Measured (warm, this deploy). A live dynamic turn is MiniCPM4.1-8B → 5.3s
for the witness's reply, then VoxCPM2 → 8.6s for ~4.5s of 48 kHz speech
(RTF ≈ 1.9) — the line lands as text first, the voice follows. The five
scripted beats (intro · opening · the voice-crack · win · lose) are pre-rendered
by the parallel .map() pass and served straight from the Volume, so every
dramatic moment plays instantly off the per-turn path. Idle containers →
$0 via scaledown_window. (Container-seconds / $-per-match read live from the
Modal dashboard, not fabricated.)
🧠 Best MiniCPM Build
The witness is a MiniCPM model. openbmb/MiniCPM4.1-8B runs the entire persona —
it reads the delivery stance, decides what Reid admits or hides, and leaks a thread
toward an uncaught lie when you sound unsure — and openbmb/VoxCPM2 gives him the
voice that cracks on the break. The 8B brain is the core of the experience, not a
bolt-on: every line Reid speaks is MiniCPM under a stance- and tier-conditioned
system prompt, so the drama lives or dies on how well a small model holds a character
under pressure.
Run it
Offline (no GPU, no Modal — boots anywhere):
pip install -r requirements.txt
python app.py # WITNESSBOX_BACKEND defaults to "mock"; type your questions
The full game loop — stance, the catch engine, state, win/lose, audio autoplay — runs locally against a rule-based mock witness, so the end-to-end flow is provable without a single GPU.
Live (real models):
modal deploy modal_app.py # serves MiniCPM4.1-8B, VoxCPM2, Whisper ASR
modal run modal_app.py # pre-generate the scripted beats (.map)
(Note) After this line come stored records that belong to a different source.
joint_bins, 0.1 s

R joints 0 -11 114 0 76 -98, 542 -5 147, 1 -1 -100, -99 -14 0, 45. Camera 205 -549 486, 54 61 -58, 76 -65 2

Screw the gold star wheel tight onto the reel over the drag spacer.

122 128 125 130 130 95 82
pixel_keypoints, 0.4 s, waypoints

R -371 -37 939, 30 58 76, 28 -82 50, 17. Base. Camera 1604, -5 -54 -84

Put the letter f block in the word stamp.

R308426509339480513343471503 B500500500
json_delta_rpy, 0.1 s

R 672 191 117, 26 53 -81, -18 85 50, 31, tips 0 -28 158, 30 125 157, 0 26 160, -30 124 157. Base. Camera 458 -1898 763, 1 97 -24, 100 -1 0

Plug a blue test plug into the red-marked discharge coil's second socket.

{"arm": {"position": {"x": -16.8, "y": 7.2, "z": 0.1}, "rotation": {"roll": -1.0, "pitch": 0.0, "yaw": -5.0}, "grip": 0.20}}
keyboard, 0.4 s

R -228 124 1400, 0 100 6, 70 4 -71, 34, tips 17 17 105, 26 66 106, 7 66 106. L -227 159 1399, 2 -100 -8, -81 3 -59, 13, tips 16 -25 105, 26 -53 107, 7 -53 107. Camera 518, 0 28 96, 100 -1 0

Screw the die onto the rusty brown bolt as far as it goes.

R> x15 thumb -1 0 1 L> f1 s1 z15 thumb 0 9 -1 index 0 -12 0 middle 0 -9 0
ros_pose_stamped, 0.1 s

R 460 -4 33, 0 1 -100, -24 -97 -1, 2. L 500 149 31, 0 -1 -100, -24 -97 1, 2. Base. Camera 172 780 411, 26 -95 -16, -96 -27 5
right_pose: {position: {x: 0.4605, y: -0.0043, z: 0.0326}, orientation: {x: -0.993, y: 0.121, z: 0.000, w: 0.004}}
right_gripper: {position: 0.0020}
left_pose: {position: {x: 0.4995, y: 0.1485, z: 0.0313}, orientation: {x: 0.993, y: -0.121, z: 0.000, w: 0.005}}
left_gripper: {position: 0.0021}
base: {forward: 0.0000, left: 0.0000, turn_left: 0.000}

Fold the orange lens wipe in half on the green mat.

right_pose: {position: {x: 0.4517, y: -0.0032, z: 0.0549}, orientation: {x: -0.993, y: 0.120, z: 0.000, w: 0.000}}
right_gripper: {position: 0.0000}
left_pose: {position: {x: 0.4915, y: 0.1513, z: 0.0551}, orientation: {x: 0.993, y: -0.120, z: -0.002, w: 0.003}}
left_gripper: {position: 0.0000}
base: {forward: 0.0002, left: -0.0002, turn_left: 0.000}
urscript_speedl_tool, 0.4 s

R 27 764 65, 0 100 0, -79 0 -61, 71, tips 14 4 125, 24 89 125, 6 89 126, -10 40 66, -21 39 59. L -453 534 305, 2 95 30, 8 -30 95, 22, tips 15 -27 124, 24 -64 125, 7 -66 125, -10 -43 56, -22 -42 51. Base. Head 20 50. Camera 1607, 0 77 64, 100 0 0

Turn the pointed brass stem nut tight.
WITNESSBOX_BACKEND=modal python app.py
On a Space, set MODAL_TOKEN_ID / MODAL_TOKEN_SECRET as secrets. Lookups are
lazy and fall back to mock if Modal is unreachable, so the Space always boots.
Integrity
Detection fires against three planted lies with concrete cues — reliable, not "magical." The model never grades itself. Cost/latency numbers are measured. No "only entry that…" claims about a moving field.